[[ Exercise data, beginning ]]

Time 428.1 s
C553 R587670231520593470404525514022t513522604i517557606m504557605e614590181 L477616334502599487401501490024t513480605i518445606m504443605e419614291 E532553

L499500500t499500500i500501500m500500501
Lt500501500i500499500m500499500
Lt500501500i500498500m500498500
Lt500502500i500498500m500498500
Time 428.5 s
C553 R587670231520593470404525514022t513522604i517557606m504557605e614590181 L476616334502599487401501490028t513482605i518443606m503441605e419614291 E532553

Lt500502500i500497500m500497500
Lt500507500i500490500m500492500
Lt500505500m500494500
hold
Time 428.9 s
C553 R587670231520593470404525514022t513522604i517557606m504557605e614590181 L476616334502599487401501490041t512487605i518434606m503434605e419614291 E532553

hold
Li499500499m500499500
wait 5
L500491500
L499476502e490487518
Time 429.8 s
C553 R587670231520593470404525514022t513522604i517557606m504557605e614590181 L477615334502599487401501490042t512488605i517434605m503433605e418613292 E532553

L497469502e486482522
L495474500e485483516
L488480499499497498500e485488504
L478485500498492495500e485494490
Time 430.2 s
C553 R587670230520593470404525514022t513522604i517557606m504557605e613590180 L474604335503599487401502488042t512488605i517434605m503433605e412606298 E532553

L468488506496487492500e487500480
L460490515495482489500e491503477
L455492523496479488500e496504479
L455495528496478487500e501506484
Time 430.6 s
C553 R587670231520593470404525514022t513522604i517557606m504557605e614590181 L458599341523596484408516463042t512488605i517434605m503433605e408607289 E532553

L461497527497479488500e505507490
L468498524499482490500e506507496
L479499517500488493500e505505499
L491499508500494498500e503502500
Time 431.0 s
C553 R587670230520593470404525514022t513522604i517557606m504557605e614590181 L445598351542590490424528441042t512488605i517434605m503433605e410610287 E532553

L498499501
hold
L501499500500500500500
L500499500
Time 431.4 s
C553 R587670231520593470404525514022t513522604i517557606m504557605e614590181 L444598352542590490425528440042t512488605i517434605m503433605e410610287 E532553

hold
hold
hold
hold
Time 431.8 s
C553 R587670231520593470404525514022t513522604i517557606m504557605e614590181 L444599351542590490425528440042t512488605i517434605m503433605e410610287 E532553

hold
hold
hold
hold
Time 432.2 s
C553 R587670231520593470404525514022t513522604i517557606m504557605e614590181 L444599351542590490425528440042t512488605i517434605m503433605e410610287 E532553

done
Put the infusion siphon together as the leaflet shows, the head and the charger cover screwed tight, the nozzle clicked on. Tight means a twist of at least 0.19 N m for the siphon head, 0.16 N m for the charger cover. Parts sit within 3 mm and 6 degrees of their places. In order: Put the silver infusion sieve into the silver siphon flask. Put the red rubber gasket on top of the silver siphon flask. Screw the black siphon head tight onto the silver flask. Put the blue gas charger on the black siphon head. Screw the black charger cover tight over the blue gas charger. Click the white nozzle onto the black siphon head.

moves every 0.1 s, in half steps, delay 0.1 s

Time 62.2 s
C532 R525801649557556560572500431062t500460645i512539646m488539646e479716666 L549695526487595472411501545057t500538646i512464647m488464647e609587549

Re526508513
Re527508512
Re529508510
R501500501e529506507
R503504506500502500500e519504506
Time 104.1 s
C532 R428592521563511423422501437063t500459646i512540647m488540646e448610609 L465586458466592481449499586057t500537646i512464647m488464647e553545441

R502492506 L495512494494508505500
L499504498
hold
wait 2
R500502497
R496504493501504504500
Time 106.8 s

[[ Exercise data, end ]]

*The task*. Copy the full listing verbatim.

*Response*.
Time 428.1 s
C553 R587670231520593470404525514022t513522604i517557606m504557605e614590181 L477616334502599487401501490024t513480605i518445606m504443605e419614291 E532553

L499500500t499500500i500501500m500500501
Lt500501500i500499500m500499500
Lt500501500i500498500m500498500
Lt500502500i500498500m500498500
Time 428.5 s
C553 R587670231520593470404525514022t513522604i517557606m504557605e614590181 L476616334502599487401501490028t513482605i518443606m503441605e419614291 E532553

Lt500502500i500497500m500497500
Lt500507500i500490500m500492500
Lt500505500m500494500
hold
Time 428.9 s
C553 R587670231520593470404525514022t513522604i517557606m504557605e614590181 L476616334502599487401501490041t512487605i518434606m503434605e419614291 E532553

hold
Li499500499m500499500
wait 5
L500491500
L499476502e490487518
Time 429.8 s
C553 R587670231520593470404525514022t513522604i517557606m504557605e614590181 L477615334502599487401501490042t512488605i517434605m503433605e418613292 E532553

L497469502e486482522
L495474500e485483516
L488480499499497498500e485488504
L478485500498492495500e485494490
Time 430.2 s
C553 R587670230520593470404525514022t513522604i517557606m504557605e613590180 L474604335503599487401502488042t512488605i517434605m503433605e412606298 E532553

L468488506496487492500e487500480
L460490515495482489500e491503477
L455492523496479488500e496504479
L455495528496478487500e501506484
Time 430.6 s
C553 R587670231520593470404525514022t513522604i517557606m504557605e614590181 L458599341523596484408516463042t512488605i517434605m503433605e408607289 E532553

L461497527497479488500e505507490
L468498524499482490500e506507496
L479499517500488493500e505505499
L491499508500494498500e503502500
Time 431.0 s
C553 R587670230520593470404525514022t513522604i517557606m504557605e614590181 L445598351542590490424528441042t512488605i517434605m503433605e410610287 E532553

L498499501
hold
L501499500500500500500
L500499500
Time 431.4 s
C553 R587670231520593470404525514022t513522604i517557606m504557605e614590181 L444598352542590490425528440042t512488605i517434605m503433605e410610287 E532553

hold
hold
hold
hold
Time 431.8 s
C553 R587670231520593470404525514022t513522604i517557606m504557605e614590181 L444599351542590490425528440042t512488605i517434605m503433605e410610287 E532553

hold
hold
hold
hold
Time 432.2 s
C553 R587670231520593470404525514022t513522604i517557606m504557605e614590181 L444599351542590490425528440042t512488605i517434605m503433605e410610287 E532553

done
Put the infusion siphon together as the leaflet shows, the head and the charger cover screwed tight, the nozzle clicked on. Tight means a twist of at least 0.19 N m for the siphon head, 0.16 N m for the charger cover. Parts sit within 3 mm and 6 degrees of their places. In order: Put the silver infusion sieve into the silver siphon flask. Put the red rubber gasket on top of the silver siphon flask. Screw the black siphon head tight onto the silver flask. Put the blue gas charger on the black siphon head. Screw the black charger cover tight over the blue gas charger. Click the white nozzle onto the black siphon head.

moves every 0.1 s, in half steps, delay 0.1 s

Time 62.2 s
C532 R525801649557556560572500431062t500460645i512539646m488539646e479716666 L549695526487595472411501545057t500538646i512464647m488464647e609587549

Re526508513
Re527508512
Re529508510
R501500501e529506507
R503504506500502500500e519504506
Time 104.1 s
C532 R428592521563511423422501437063t500459646i512540647m488540646e448610609 L465586458466592481449499586057t500537646i512464647m488464647e553545441

R502492506 L495512494494508505500
L499504498
hold
wait 2
R500502497
R496504493501504504500
Time 106.8 s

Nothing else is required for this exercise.